Beck and Houdini became close personal friends. Beck advised Houdini to concentrate on his escape acts, and booked him on the Orpheum vaudeville circuit. Within months, Houdini was performing at the top vaudeville houses all over the United States, and in 1900, Beck arranged for him to tour Europe.

==Theatre management and ownership==

He built the Palace Theatre in New York City in 1913. In 1920 he married vaudeville performer Louise Heims, and she closely assisted him in all his theatrical endeavors.

He was voted out of the presidency of Orpheum Circuit in a boardroom coup after it went public in 1923. The following year, he opened the Martin Beck Theater in New York City (renamed the Al Hirschfeld Theatre in 2003).

On January 28, 1928, Orpheum Circuit was merged with the theater chain started by Benjamin Franklin Keith and Edward Franklin Albee II to form Keith-Albee-Orpheum. A few months later, Joseph P. Kennedy and David Sarnoff of Radio Corporation of America merged Keith-Albee-Orpheum with Film Booking Office of America to form the Radio-Keith-Orpheum (RKO) movie studio.
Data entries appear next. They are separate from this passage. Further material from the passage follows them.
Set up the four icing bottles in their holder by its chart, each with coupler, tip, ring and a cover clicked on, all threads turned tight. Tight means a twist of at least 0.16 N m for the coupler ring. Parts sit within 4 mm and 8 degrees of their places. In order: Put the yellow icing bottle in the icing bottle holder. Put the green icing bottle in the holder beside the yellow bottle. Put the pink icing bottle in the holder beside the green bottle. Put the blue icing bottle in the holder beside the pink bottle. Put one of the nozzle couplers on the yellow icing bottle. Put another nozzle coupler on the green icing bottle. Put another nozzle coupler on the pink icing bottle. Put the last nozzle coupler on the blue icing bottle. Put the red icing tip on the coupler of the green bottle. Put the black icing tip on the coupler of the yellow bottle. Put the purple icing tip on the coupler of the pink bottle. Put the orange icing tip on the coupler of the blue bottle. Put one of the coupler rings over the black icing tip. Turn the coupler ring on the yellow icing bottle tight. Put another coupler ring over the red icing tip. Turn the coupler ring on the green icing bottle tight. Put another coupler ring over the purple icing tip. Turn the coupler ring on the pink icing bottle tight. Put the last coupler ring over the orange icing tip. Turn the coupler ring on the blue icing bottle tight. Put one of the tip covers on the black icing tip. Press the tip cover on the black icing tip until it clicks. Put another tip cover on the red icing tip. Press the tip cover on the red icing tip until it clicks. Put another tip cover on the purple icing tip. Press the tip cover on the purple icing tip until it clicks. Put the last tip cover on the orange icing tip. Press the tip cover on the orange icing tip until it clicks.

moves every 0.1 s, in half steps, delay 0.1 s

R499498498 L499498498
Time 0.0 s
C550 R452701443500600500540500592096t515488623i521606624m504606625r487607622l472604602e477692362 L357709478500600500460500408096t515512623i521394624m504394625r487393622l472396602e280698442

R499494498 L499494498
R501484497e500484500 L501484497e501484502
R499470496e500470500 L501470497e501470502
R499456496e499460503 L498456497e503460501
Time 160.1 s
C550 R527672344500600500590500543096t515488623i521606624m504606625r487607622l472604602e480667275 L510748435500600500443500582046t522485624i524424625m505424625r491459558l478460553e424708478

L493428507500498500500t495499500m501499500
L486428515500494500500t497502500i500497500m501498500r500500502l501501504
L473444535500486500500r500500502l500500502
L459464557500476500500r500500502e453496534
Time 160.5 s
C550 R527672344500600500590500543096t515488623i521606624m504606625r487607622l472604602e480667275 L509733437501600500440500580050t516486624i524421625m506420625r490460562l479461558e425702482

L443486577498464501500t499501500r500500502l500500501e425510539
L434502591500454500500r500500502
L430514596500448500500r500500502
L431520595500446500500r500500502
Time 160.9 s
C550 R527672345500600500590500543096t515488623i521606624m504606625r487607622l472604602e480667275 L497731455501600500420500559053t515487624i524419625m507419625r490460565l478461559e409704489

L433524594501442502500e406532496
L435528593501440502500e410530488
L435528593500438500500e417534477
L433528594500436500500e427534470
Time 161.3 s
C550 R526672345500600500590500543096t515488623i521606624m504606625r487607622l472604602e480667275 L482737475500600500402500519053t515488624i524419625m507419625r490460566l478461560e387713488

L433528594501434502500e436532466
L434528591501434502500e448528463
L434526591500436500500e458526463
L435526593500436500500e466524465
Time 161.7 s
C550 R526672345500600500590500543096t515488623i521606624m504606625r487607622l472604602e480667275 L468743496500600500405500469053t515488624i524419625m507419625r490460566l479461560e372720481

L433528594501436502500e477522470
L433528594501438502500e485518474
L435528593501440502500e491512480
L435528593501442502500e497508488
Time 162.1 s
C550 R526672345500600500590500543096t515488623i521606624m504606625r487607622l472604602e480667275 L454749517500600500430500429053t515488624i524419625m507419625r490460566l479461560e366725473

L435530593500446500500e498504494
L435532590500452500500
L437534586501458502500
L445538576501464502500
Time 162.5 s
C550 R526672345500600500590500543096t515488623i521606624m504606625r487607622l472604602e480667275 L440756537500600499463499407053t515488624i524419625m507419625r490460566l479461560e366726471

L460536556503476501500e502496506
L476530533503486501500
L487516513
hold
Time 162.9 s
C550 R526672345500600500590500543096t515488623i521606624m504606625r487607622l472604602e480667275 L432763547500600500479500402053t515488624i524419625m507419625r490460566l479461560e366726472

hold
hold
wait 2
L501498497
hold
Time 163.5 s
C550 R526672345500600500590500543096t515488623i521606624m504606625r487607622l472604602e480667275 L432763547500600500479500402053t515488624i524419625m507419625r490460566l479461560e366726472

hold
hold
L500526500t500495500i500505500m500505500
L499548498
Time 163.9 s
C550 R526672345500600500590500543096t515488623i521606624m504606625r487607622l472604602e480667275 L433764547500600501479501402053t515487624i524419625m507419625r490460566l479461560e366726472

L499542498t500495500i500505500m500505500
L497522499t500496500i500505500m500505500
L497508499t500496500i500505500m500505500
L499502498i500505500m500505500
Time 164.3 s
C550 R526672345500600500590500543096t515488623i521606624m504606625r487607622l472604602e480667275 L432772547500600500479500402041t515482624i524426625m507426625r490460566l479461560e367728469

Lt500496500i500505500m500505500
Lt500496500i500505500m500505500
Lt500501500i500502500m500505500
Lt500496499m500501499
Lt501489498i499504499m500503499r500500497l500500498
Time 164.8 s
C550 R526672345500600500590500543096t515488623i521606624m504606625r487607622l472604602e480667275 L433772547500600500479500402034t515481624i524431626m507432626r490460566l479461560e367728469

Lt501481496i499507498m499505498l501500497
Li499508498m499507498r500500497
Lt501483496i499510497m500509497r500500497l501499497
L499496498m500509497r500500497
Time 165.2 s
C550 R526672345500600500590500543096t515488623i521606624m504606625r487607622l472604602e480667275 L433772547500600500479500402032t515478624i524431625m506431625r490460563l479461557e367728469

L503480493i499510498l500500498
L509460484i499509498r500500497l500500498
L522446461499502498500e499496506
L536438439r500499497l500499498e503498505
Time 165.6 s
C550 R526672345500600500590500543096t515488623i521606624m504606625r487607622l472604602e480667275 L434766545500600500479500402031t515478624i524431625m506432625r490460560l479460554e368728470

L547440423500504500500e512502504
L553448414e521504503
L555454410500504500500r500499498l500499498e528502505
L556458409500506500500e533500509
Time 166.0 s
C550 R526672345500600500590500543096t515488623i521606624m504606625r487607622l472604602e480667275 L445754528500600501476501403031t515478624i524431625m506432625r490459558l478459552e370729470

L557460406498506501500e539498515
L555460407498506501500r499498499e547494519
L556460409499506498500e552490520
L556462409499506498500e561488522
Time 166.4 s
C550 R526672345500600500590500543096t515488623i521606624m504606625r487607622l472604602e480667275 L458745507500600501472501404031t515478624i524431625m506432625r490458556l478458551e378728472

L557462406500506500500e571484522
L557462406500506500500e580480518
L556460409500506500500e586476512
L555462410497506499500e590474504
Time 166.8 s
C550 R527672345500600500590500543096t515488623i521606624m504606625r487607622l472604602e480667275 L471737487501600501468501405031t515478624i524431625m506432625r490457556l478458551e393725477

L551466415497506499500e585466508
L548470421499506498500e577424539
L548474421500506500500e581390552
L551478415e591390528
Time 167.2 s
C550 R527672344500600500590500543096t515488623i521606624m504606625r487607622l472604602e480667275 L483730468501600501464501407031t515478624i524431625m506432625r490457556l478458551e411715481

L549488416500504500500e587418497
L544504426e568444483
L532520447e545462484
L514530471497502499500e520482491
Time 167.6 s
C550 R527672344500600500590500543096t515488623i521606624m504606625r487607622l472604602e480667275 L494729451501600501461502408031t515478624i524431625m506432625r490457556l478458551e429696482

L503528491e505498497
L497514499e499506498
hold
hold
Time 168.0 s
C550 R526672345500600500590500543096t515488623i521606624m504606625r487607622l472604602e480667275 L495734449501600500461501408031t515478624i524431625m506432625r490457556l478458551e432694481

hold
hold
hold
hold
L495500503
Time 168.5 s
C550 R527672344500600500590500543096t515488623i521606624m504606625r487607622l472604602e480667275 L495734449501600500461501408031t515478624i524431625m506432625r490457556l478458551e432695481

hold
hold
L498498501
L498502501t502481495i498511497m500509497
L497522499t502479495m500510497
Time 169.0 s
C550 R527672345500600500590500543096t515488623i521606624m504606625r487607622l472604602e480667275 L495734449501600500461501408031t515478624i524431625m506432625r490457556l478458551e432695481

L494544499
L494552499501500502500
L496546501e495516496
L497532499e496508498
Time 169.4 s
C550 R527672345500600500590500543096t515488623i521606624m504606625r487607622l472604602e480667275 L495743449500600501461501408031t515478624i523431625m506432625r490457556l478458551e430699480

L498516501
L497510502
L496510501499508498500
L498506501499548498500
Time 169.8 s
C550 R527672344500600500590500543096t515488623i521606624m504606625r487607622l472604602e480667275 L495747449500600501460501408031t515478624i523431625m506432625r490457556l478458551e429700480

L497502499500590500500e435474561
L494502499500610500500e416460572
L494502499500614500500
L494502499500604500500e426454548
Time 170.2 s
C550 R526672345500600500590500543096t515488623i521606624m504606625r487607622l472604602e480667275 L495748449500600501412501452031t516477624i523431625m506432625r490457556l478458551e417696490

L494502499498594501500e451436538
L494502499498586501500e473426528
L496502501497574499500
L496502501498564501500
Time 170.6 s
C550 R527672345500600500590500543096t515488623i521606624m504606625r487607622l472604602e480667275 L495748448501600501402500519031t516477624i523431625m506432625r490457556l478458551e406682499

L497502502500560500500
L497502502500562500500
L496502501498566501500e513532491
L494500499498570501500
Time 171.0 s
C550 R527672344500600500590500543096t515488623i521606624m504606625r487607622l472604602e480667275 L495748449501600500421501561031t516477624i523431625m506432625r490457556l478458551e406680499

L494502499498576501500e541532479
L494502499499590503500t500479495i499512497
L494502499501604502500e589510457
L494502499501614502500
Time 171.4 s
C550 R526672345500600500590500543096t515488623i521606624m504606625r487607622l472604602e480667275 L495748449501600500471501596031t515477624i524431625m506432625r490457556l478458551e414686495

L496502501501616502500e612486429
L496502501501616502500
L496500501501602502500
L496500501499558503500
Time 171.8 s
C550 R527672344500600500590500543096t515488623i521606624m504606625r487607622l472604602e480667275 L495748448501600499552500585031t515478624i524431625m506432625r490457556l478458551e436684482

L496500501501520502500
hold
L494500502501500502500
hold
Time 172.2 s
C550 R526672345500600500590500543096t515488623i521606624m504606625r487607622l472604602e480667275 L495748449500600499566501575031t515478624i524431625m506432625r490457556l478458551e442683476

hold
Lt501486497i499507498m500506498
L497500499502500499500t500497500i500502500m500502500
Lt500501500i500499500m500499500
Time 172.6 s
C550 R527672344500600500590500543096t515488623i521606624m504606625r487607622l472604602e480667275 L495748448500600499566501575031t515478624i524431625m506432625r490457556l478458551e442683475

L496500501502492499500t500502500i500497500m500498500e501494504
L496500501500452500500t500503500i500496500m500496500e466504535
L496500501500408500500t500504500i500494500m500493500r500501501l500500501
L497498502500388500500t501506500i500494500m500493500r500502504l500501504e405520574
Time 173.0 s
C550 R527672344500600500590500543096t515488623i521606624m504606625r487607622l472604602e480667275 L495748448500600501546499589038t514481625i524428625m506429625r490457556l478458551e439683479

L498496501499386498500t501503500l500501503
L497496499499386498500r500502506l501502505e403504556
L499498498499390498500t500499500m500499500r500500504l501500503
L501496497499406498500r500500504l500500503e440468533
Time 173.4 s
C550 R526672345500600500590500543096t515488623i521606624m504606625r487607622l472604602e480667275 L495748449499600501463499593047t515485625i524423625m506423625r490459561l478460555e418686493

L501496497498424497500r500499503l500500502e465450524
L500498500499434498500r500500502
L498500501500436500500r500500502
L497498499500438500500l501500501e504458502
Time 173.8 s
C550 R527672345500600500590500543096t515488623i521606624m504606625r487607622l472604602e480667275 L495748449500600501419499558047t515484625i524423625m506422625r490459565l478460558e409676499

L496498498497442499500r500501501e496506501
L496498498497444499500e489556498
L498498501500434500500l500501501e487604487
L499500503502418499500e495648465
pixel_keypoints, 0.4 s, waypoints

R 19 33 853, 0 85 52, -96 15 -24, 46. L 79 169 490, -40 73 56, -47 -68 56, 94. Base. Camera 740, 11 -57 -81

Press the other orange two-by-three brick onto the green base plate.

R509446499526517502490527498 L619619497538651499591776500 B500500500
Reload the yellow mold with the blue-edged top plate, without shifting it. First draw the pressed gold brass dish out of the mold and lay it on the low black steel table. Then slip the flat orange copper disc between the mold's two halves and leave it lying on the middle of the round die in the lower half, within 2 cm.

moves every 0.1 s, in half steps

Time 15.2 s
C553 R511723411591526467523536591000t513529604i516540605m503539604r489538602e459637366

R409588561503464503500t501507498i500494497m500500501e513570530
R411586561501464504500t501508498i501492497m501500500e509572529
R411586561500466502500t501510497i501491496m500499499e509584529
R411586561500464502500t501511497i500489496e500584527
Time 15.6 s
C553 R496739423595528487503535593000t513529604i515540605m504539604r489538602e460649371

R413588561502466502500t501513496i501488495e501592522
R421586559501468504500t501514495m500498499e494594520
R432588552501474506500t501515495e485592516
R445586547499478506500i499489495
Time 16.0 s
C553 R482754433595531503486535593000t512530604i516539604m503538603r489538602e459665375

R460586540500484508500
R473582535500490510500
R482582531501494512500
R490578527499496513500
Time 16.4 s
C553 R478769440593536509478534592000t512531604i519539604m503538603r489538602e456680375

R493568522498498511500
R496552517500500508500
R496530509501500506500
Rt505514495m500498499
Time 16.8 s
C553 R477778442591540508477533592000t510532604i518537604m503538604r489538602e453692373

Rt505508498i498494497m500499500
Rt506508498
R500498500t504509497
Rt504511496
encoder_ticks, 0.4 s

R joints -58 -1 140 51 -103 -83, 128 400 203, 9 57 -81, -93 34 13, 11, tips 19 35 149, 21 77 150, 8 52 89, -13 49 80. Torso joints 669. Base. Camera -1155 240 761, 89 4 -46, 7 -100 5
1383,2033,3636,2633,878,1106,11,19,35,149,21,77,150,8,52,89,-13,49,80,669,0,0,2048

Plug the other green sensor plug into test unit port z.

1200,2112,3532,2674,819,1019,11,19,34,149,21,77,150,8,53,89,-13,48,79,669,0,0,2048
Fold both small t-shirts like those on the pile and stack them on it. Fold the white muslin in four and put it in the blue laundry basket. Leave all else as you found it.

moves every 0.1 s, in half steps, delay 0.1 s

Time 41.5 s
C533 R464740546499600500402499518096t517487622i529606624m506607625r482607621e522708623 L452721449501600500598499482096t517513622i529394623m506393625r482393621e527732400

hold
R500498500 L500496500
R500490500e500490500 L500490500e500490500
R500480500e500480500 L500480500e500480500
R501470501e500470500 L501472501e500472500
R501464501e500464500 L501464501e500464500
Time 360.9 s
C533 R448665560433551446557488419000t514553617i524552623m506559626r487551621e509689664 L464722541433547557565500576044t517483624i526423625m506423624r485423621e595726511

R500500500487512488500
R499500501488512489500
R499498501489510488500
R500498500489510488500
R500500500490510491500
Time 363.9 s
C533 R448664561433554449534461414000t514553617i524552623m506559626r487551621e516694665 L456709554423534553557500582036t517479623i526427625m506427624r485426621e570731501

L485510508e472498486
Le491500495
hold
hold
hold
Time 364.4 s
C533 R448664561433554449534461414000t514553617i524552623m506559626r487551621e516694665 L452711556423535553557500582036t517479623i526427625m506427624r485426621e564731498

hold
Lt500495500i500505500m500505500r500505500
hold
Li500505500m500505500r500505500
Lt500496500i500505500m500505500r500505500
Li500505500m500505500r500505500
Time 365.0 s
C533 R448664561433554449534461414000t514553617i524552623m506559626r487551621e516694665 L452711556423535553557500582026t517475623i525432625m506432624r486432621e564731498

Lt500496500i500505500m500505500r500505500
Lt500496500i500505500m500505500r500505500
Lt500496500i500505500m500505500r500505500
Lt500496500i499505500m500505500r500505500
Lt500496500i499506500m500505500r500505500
In 1932 he managed the booking office at RKO. In 1934 he brought the D'Oyly Carte Opera Company from London to America.

==Death==

Beck died at Mount Sinai Hospital in Manhattan on November 16, 1940. Arthur Hopkins gave the eulogy at the funeral; honorary pall bearers included William A. Brady, John Golden, Sam H. Harris, Lawrence Langner, Guthrie McClintic, Lee Shubert and Herman Shumlin.